Illustration #1 is the profile of a good cast bullet chamber; it is not to
scale but shows the principles required. The fired case neck has expanded
to just release the bullet with no excess room for the bullet to move. The
front of the neck approaches the ledge cut into the barrel for the neck.
The throat is long, parallel, and only slightly larger than the groove
diameter. The leade is long and of shallow angle to allow the bullet body
to smoothly enter the bore. This chamber would shoot long
heavy-for-caliber bullets well.
Illustration #2 is of two common types of ball seat chambers; again not to
scale. “A.” is the best possible one, with the fired case neck just
slightly larger than the groove diameter. “B.” is most commonly
encountered with the fired case neck diameter much larger than the groove
diameter. The major difficulty with this design is that the soft cast
bullet is not contained by either the case neck or the chamber. This leads
to uncontrolled obturation, bullet tipping, gas cutting and driving band
shaving. While it works OK with jacketed bullets, you must use a very hard
alloy to have consistent performance. With anything softer than linotype
cast bullets accuracy is usually poor.
There have been many attempts to design bullets that minimize the reality
of factory-produced rifles. Also there are reloading techniques that
minimize bullet/ barrel interface errors.

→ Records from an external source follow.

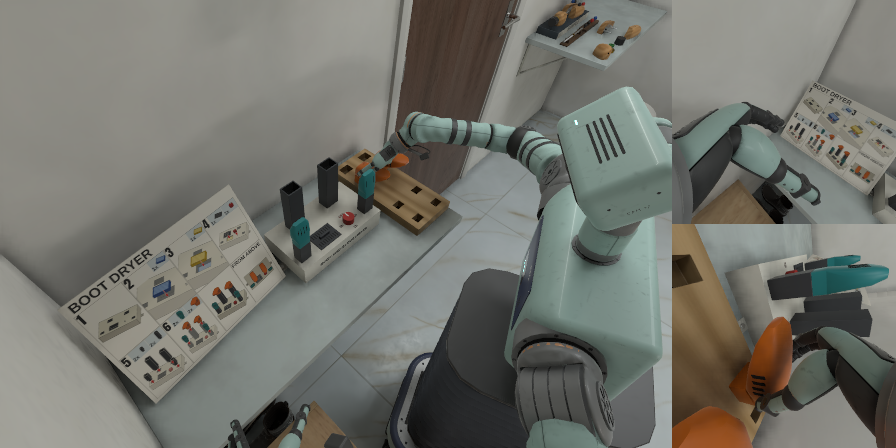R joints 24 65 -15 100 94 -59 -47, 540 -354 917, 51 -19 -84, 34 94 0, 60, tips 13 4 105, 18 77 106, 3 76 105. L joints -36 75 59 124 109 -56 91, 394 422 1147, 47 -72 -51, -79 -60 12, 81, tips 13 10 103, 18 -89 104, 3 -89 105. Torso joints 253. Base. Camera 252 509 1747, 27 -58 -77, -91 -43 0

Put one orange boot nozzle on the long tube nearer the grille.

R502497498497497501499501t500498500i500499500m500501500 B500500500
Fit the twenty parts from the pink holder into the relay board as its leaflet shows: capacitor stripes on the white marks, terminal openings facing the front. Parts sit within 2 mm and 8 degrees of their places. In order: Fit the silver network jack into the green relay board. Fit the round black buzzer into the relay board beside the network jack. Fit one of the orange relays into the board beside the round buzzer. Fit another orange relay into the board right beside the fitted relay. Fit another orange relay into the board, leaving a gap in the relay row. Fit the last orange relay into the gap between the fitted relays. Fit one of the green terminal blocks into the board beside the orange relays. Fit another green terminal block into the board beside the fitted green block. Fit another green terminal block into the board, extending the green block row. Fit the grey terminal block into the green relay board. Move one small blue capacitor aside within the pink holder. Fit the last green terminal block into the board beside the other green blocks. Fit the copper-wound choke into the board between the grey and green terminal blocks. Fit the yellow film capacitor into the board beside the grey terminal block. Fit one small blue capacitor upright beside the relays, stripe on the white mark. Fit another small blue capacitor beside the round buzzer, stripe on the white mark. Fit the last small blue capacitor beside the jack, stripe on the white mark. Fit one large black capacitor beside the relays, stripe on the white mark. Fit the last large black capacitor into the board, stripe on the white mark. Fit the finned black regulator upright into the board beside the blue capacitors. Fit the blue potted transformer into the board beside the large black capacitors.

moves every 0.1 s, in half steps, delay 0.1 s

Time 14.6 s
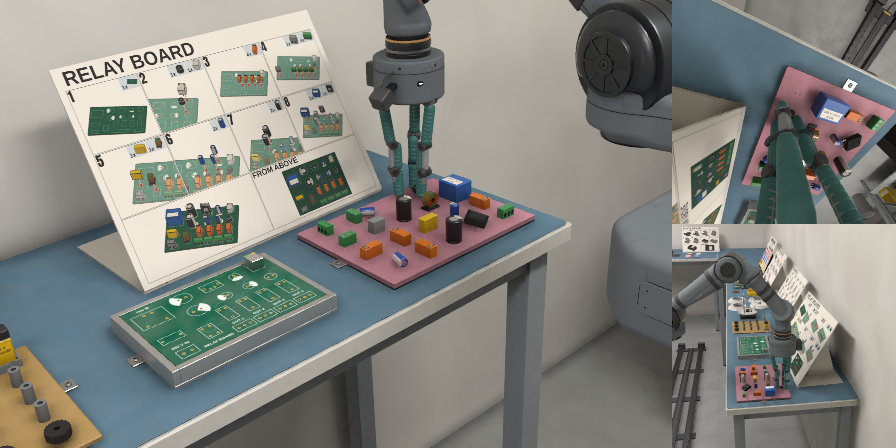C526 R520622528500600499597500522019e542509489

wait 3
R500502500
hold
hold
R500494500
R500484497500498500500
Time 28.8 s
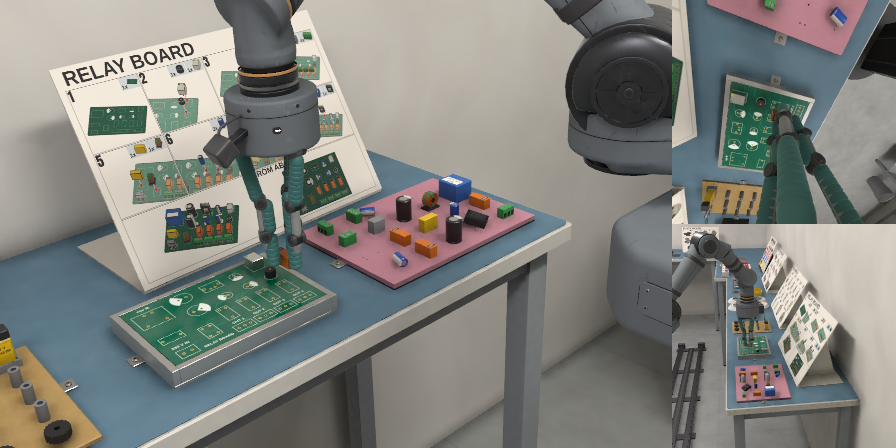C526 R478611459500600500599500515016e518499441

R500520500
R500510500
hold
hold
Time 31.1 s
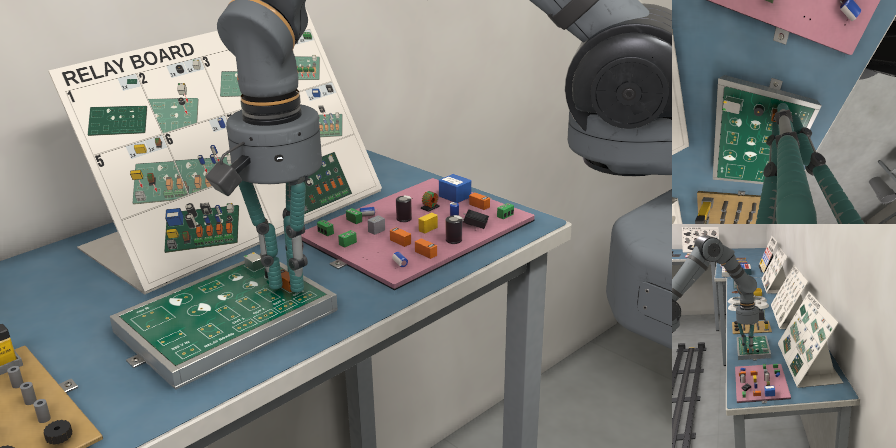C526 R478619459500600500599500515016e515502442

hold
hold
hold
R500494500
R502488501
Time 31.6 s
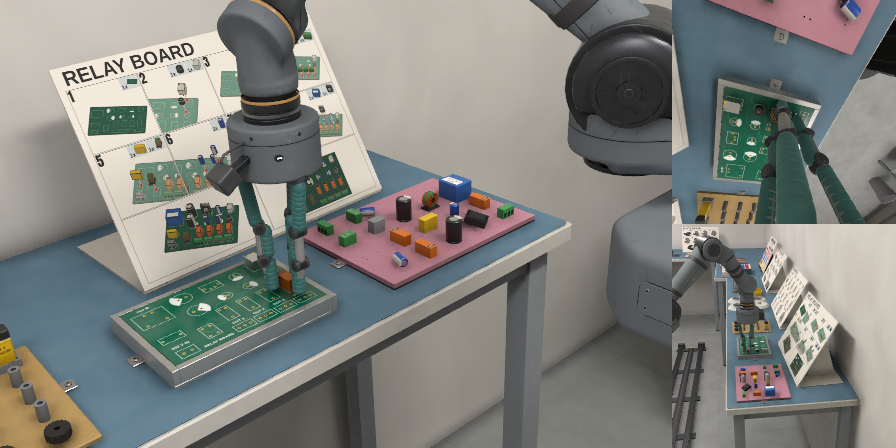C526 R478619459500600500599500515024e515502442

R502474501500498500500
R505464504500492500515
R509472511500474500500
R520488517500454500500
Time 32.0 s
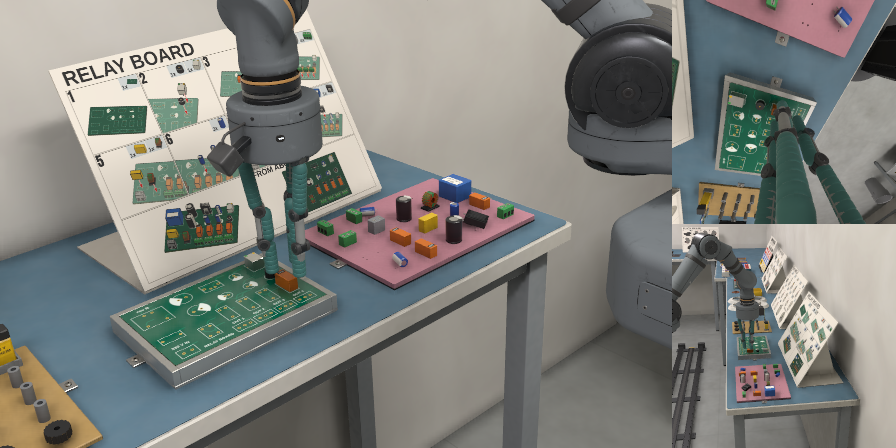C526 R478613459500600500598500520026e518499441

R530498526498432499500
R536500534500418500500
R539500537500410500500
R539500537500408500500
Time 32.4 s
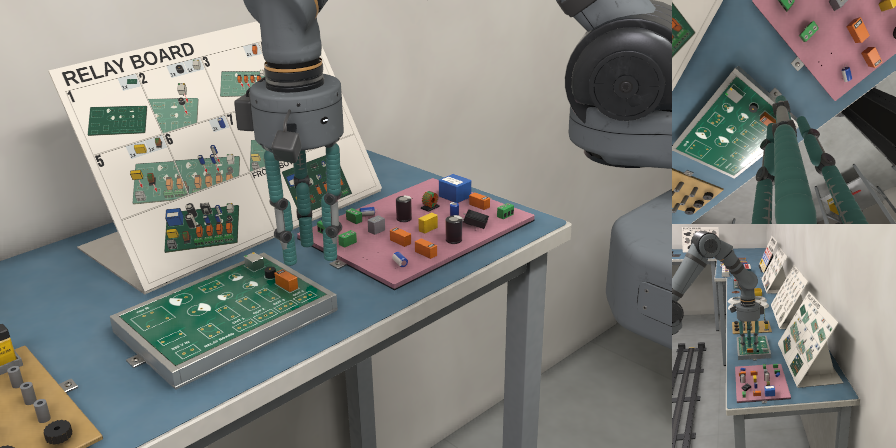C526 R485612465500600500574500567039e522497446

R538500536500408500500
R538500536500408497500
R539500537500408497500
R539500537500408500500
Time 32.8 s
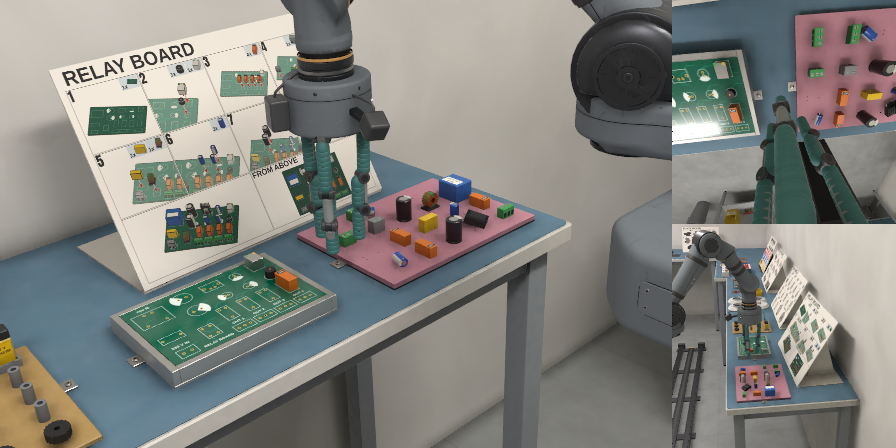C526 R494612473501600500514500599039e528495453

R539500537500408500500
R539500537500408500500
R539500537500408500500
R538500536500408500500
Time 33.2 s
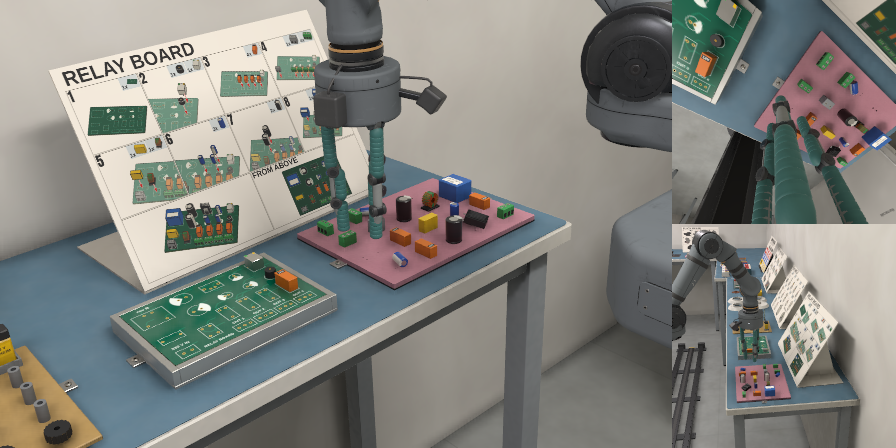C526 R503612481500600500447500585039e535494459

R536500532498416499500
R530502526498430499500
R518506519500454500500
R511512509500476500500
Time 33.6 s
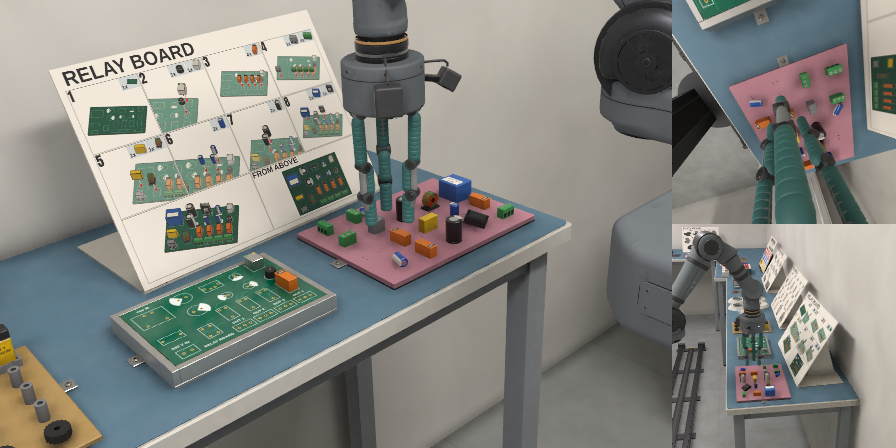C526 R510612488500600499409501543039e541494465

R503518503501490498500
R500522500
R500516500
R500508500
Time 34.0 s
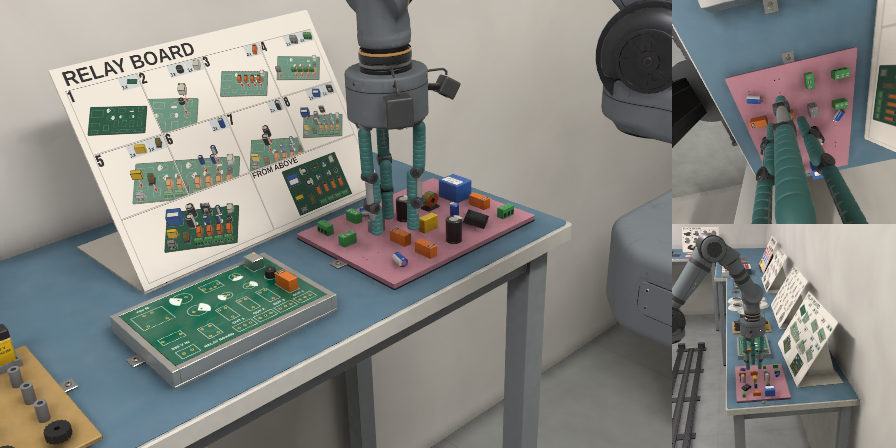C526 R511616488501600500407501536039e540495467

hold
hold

Harry Pope designed a bullet for fixed cartridges that had a nose that
rode on top of the lands, two driving bands of increasing size to fill
most throats and a base band that is a tight slip fit into a fired case
neck. In theory, the bullet and case are centered. With alloy and powder
charge / pressure curve matched, the bullet obturates to completely fill
the barrel and provides consistency. It works but it has low velocity
potential, requires much experimenting, and load changes for varying
temperatures and bore conditions to shoot well. (This bullet is the Pope
Lyman 308403 or 311403, which I have found to be very easy to load
accurately with small charges of Unique..)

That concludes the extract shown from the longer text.